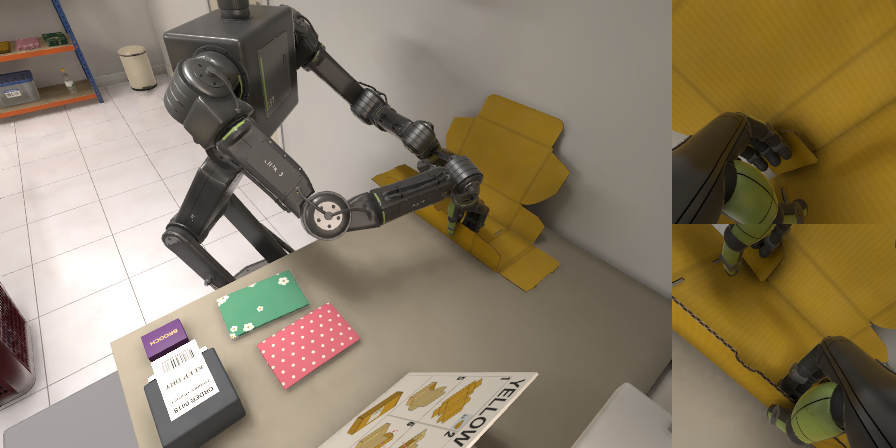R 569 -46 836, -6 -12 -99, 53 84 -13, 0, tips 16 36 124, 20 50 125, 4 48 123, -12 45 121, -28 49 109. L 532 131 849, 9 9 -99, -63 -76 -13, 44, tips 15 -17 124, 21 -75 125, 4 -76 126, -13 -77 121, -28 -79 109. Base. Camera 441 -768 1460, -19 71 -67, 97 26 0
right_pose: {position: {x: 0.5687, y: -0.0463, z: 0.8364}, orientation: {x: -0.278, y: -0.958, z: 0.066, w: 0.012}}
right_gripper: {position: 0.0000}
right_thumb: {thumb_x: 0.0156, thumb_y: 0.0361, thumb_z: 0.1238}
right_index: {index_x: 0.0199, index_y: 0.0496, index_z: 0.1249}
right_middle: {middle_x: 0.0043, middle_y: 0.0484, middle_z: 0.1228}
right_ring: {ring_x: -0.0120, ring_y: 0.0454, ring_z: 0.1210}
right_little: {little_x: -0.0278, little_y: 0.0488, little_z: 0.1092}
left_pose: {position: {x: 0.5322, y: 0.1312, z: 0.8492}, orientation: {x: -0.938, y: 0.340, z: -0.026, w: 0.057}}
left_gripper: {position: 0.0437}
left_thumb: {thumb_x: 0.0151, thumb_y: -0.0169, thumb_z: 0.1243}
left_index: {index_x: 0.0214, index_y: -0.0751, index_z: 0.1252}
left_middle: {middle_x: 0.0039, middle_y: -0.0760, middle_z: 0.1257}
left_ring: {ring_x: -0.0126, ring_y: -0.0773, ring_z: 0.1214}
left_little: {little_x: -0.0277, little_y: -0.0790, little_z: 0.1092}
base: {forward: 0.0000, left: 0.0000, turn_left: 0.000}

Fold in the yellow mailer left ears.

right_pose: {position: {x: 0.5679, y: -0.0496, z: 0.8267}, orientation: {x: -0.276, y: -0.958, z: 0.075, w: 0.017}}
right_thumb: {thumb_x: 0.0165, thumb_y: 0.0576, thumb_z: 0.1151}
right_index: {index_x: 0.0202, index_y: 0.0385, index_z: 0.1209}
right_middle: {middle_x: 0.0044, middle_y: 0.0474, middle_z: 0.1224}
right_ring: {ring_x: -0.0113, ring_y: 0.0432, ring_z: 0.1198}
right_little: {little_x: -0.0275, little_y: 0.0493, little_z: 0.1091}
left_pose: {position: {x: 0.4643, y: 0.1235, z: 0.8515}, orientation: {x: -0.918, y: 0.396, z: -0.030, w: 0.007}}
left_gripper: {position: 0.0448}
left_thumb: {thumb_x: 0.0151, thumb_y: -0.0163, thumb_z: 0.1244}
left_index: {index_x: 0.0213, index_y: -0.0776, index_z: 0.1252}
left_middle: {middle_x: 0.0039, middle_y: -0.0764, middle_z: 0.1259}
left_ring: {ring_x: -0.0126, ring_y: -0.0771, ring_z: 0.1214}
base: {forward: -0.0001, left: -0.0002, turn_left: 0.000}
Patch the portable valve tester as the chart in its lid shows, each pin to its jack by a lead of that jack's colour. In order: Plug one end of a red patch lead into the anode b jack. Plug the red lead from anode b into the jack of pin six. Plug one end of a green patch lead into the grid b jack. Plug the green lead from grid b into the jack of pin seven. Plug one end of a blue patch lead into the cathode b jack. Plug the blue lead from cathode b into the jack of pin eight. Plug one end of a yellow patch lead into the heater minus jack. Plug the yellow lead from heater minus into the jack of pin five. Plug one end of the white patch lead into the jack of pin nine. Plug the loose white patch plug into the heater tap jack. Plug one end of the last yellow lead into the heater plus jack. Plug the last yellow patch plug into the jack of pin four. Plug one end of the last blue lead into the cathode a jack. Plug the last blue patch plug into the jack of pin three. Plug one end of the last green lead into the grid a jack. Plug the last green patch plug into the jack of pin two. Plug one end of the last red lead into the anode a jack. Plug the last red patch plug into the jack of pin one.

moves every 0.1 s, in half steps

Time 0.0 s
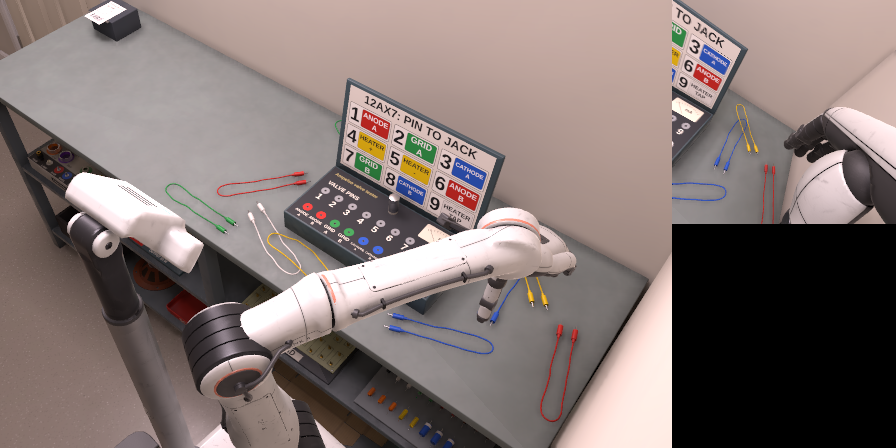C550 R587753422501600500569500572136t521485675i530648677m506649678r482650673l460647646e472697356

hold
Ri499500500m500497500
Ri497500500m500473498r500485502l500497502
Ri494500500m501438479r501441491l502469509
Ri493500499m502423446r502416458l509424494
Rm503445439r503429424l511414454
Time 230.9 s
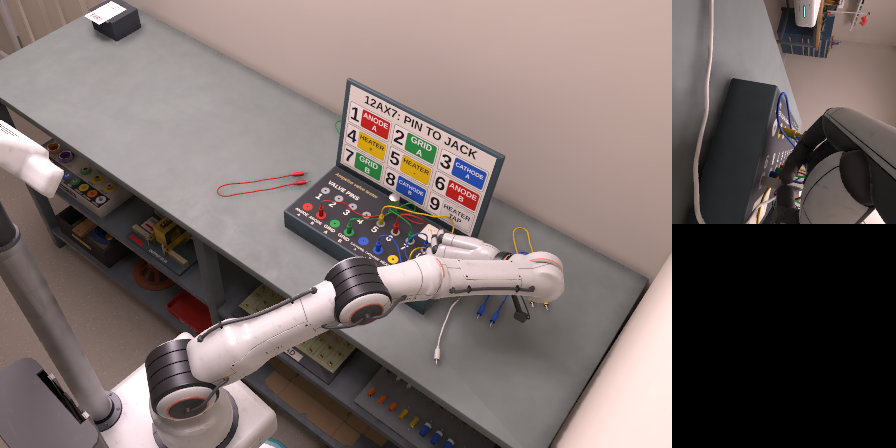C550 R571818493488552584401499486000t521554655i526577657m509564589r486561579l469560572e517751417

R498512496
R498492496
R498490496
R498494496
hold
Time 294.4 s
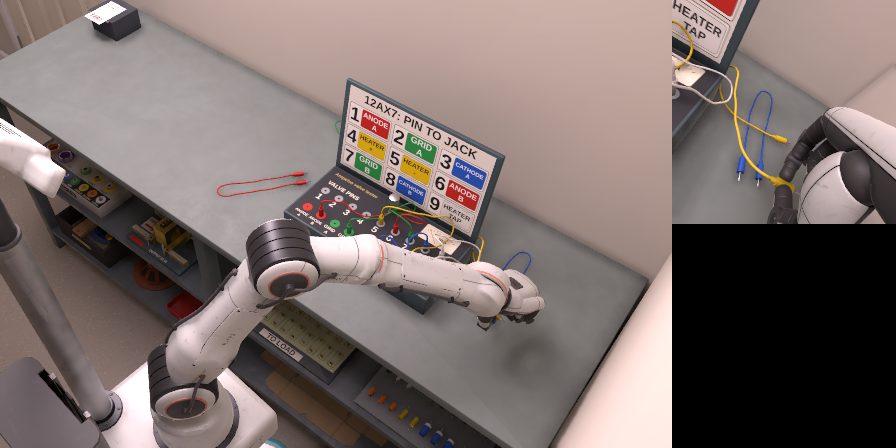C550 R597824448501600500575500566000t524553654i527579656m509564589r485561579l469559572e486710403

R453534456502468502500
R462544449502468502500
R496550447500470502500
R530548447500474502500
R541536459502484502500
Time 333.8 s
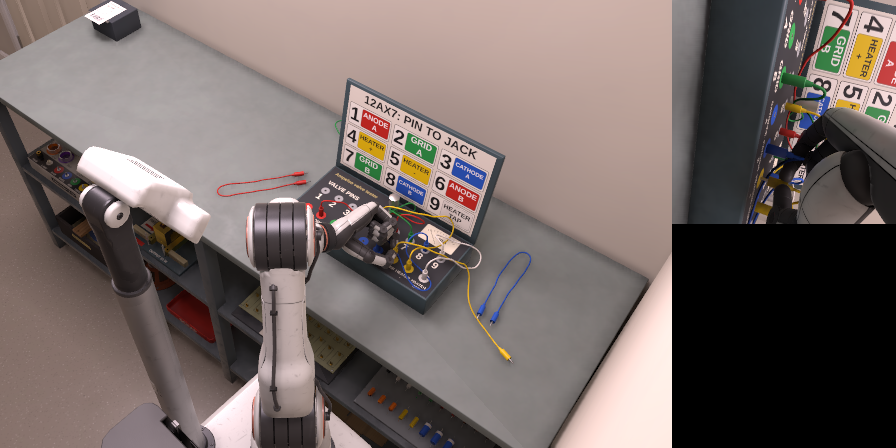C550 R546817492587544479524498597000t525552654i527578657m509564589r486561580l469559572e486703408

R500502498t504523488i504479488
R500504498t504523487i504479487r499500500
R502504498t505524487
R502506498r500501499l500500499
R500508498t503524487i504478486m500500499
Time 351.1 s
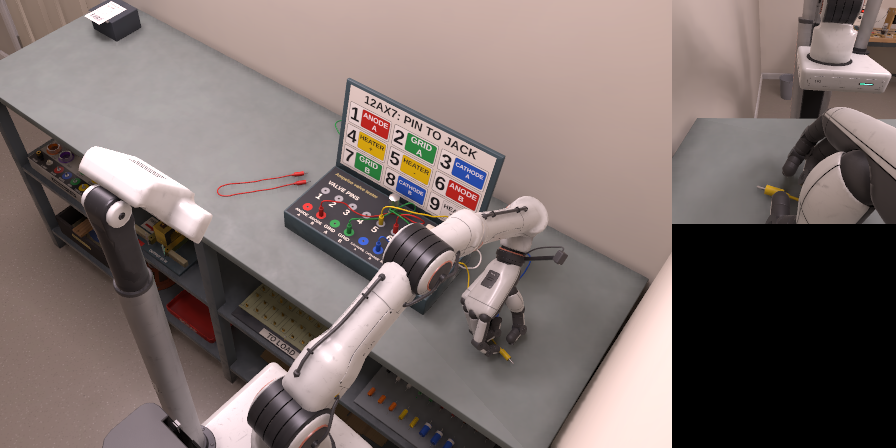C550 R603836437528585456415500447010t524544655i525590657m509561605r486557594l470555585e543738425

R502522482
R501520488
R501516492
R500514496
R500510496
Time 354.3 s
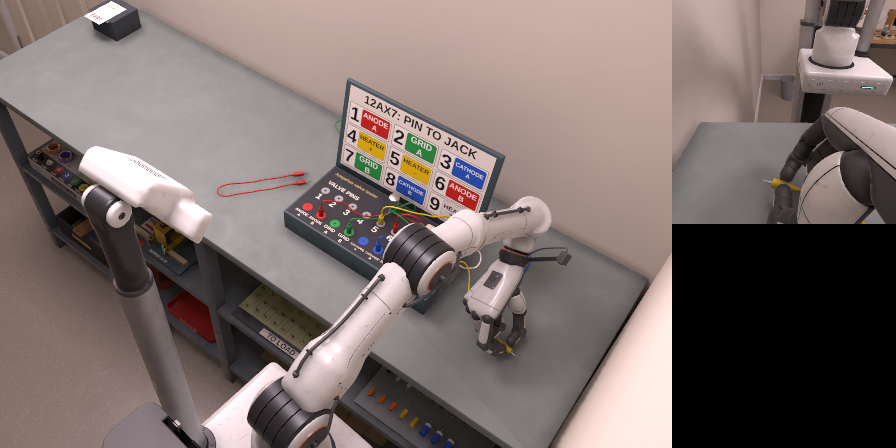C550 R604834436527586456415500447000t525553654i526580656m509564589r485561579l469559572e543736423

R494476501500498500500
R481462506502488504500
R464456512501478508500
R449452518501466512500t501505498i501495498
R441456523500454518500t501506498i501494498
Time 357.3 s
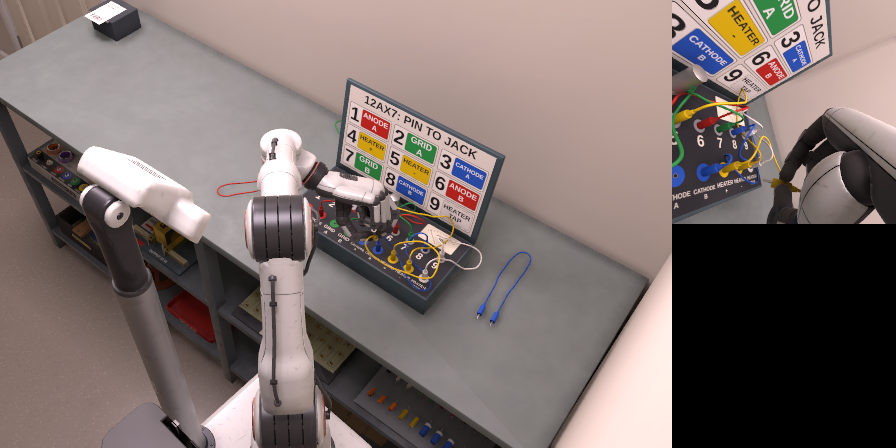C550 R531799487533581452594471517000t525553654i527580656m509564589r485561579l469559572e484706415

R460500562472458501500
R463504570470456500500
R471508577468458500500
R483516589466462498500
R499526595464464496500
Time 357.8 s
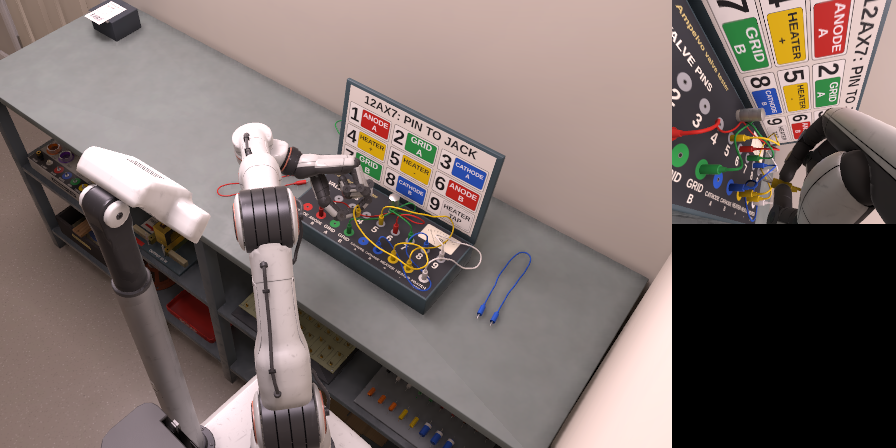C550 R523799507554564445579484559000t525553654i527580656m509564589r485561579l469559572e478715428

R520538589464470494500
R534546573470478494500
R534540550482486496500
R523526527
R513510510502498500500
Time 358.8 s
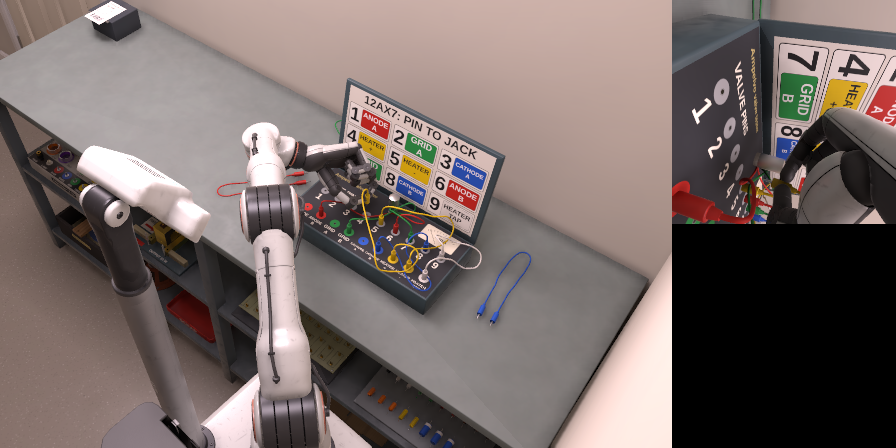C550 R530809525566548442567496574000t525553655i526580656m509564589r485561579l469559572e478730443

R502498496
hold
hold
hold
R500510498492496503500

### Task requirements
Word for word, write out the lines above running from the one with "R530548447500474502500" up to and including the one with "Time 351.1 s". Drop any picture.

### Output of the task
R530548447500474502500
R541536459502484502500
Time 333.8 s
C550 R546817492587544479524498597000t525552654i527578657m509564589r486561580l469559572e486703408

R500502498t504523488i504479488
R500504498t504523487i504479487r499500500
R502504498t505524487
R502506498r500501499l500500499
R500508498t503524487i504478486m500500499
Time 351.1 s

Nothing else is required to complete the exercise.